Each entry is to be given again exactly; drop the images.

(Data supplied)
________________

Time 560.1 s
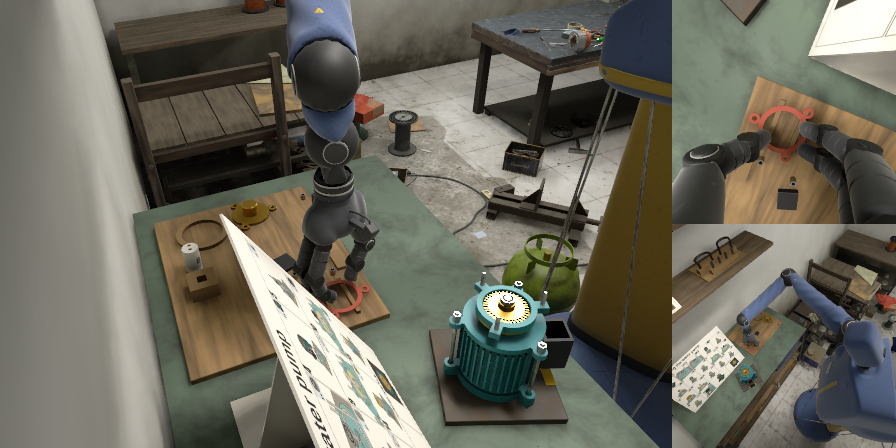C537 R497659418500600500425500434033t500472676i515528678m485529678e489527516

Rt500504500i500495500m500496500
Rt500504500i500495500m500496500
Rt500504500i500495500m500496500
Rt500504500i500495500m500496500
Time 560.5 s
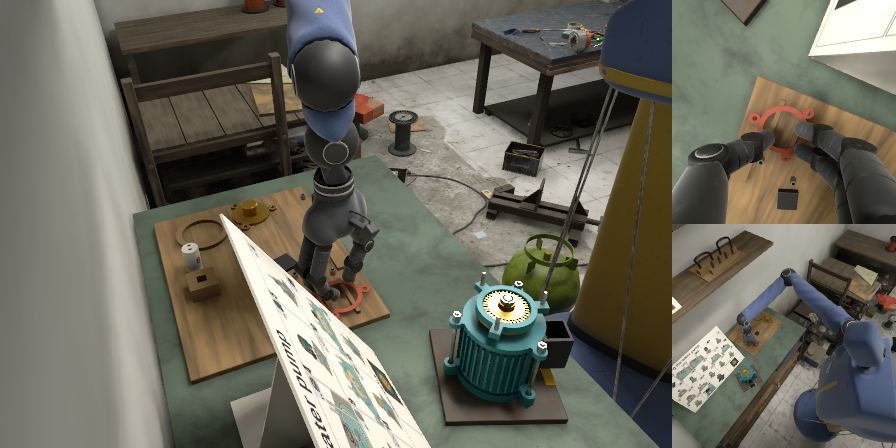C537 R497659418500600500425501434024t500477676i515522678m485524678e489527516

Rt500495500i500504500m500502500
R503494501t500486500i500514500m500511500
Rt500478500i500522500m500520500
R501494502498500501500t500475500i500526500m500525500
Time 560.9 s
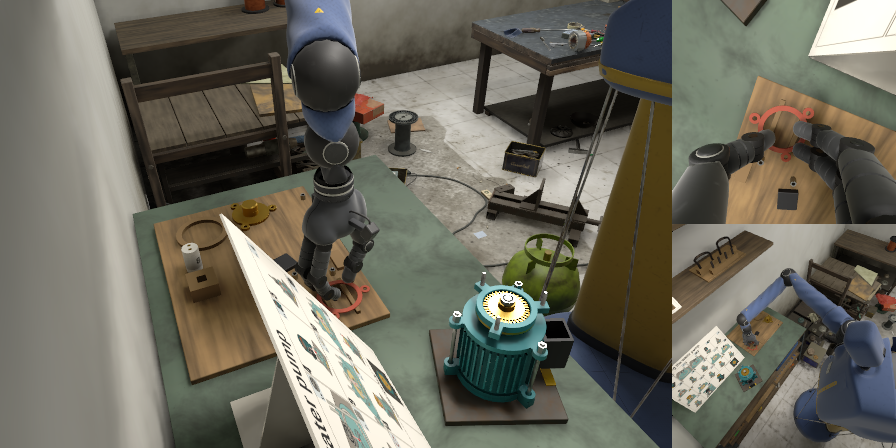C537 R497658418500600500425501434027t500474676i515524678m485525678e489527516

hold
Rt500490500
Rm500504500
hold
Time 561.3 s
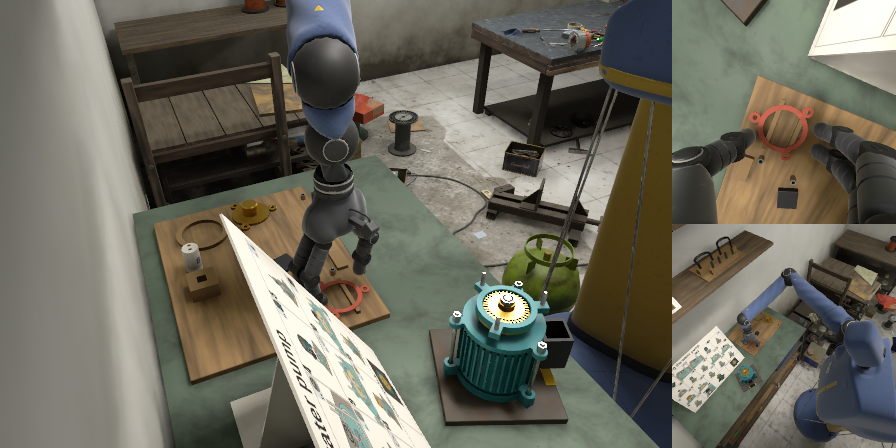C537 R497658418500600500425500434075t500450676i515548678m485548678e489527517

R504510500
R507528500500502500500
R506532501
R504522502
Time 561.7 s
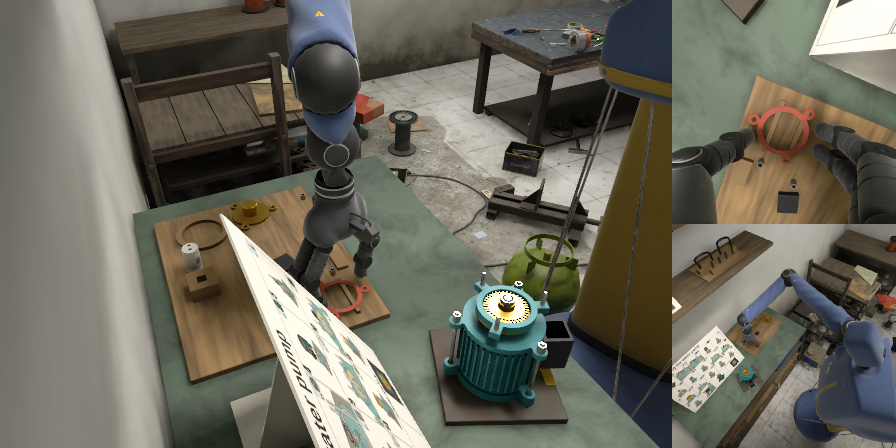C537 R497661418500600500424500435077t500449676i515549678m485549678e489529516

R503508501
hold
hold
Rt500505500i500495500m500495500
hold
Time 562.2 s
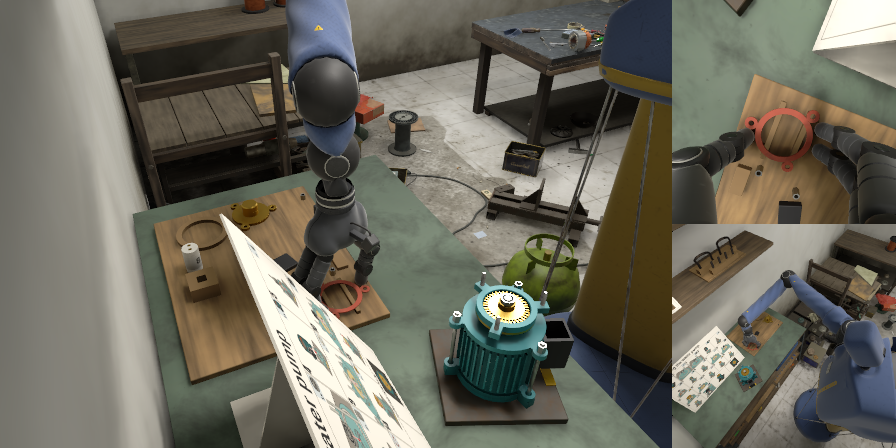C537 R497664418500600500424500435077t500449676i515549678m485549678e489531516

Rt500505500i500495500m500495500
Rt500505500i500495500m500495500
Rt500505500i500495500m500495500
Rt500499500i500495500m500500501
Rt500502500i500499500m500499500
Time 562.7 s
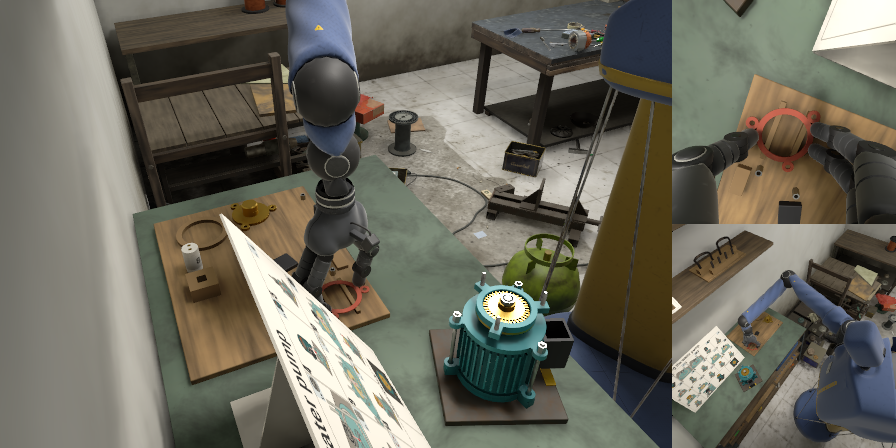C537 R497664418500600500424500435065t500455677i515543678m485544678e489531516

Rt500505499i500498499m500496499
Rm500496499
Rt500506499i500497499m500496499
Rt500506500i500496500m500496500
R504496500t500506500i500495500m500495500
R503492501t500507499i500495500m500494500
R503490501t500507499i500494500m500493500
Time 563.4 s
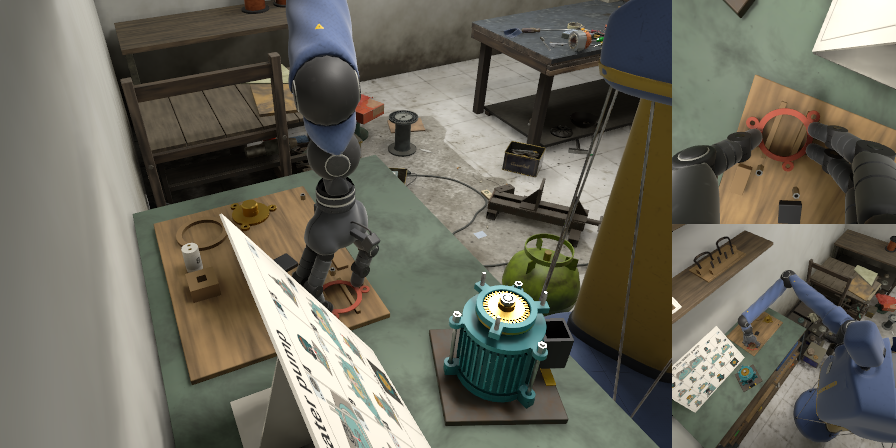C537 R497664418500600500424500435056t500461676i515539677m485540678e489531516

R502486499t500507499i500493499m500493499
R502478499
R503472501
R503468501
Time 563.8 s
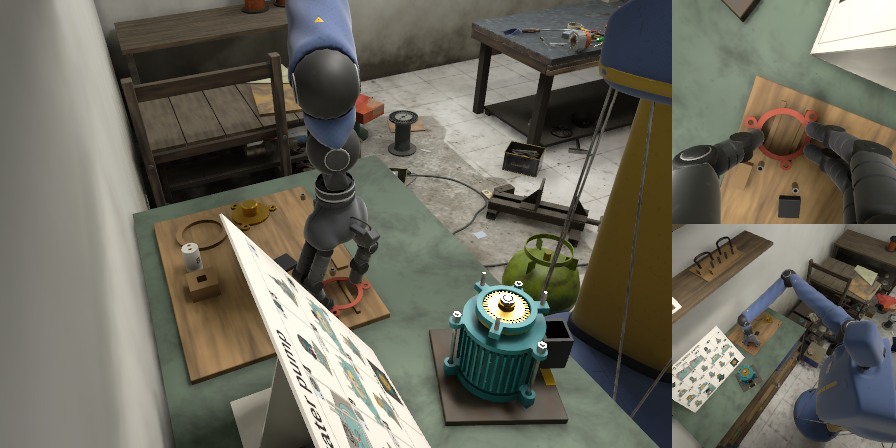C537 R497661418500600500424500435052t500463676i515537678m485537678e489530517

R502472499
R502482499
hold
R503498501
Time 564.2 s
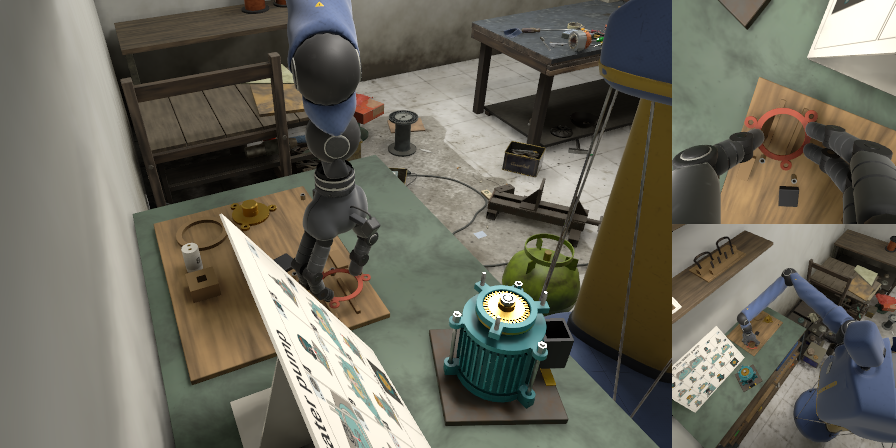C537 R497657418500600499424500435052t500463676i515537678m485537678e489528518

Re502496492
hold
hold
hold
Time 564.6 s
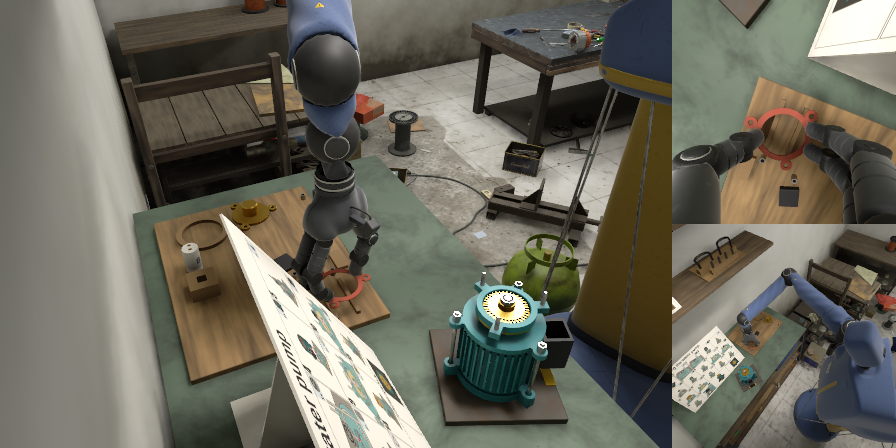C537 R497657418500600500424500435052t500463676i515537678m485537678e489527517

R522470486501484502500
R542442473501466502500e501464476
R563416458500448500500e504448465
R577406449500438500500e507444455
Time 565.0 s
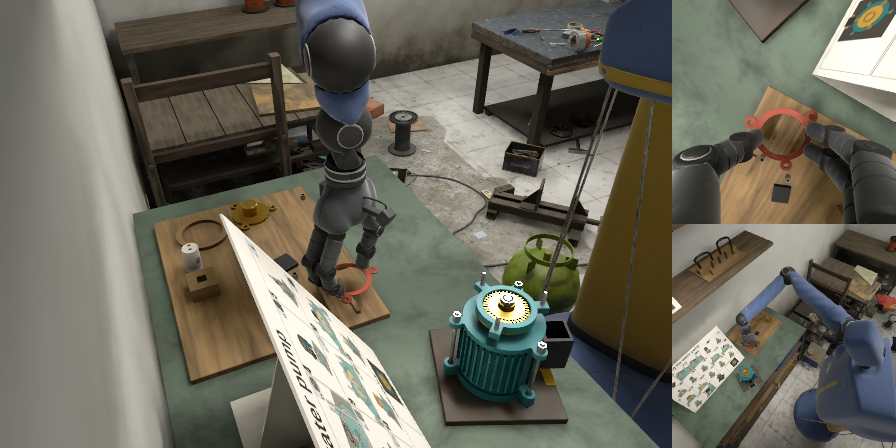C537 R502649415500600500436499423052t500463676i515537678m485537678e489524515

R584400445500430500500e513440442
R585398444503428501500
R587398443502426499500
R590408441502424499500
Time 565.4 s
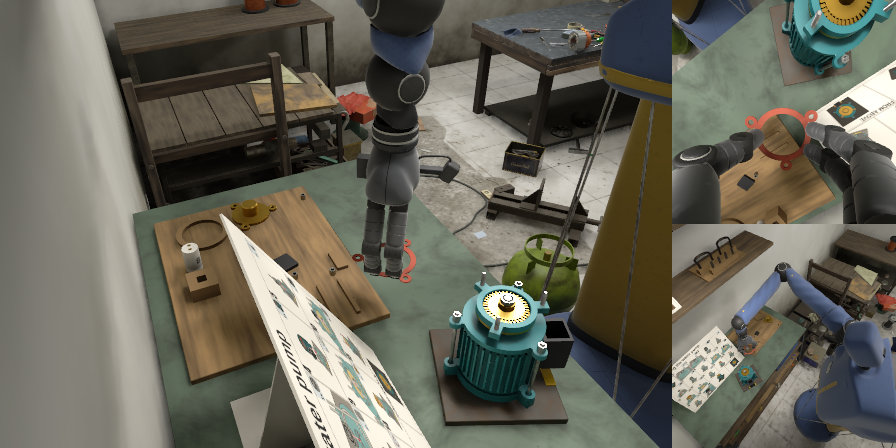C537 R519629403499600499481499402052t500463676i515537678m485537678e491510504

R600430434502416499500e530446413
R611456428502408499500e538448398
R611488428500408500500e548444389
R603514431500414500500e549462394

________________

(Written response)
Time 560.1 s
C537 R497659418500600500425500434033t500472676i515528678m485529678e489527516

Rt500504500i500495500m500496500
Rt500504500i500495500m500496500
Rt500504500i500495500m500496500
Rt500504500i500495500m500496500
Time 560.5 s
C537 R497659418500600500425501434024t500477676i515522678m485524678e489527516

Rt500495500i500504500m500502500
R503494501t500486500i500514500m500511500
Rt500478500i500522500m500520500
R501494502498500501500t500475500i500526500m500525500
Time 560.9 s
C537 R497658418500600500425501434027t500474676i515524678m485525678e489527516

hold
Rt500490500
Rm500504500
hold
Time 561.3 s
C537 R497658418500600500425500434075t500450676i515548678m485548678e489527517

R504510500
R507528500500502500500
R506532501
R504522502
Time 561.7 s
C537 R497661418500600500424500435077t500449676i515549678m485549678e489529516

R503508501
hold
hold
Rt500505500i500495500m500495500
hold
Time 562.2 s
C537 R497664418500600500424500435077t500449676i515549678m485549678e489531516

Rt500505500i500495500m500495500
Rt500505500i500495500m500495500
Rt500505500i500495500m500495500
Rt500499500i500495500m500500501
Rt500502500i500499500m500499500
Time 562.7 s
C537 R497664418500600500424500435065t500455677i515543678m485544678e489531516

Rt500505499i500498499m500496499
Rm500496499
Rt500506499i500497499m500496499
Rt500506500i500496500m500496500
R504496500t500506500i500495500m500495500
R503492501t500507499i500495500m500494500
R503490501t500507499i500494500m500493500
Time 563.4 s
C537 R497664418500600500424500435056t500461676i515539677m485540678e489531516

R502486499t500507499i500493499m500493499
R502478499
R503472501
R503468501
Time 563.8 s
C537 R497661418500600500424500435052t500463676i515537678m485537678e489530517

R502472499
R502482499
hold
R503498501
Time 564.2 s
C537 R497657418500600499424500435052t500463676i515537678m485537678e489528518

Re502496492
hold
hold
hold
Time 564.6 s
C537 R497657418500600500424500435052t500463676i515537678m485537678e489527517

R522470486501484502500
R542442473501466502500e501464476
R563416458500448500500e504448465
R577406449500438500500e507444455
Time 565.0 s
C537 R502649415500600500436499423052t500463676i515537678m485537678e489524515

R584400445500430500500e513440442
R585398444503428501500
R587398443502426499500
R590408441502424499500
Time 565.4 s
C537 R519629403499600499481499402052t500463676i515537678m485537678e491510504

R600430434502416499500e530446413
R611456428502408499500e538448398
R611488428500408500500e548444389
R603514431500414500500e549462394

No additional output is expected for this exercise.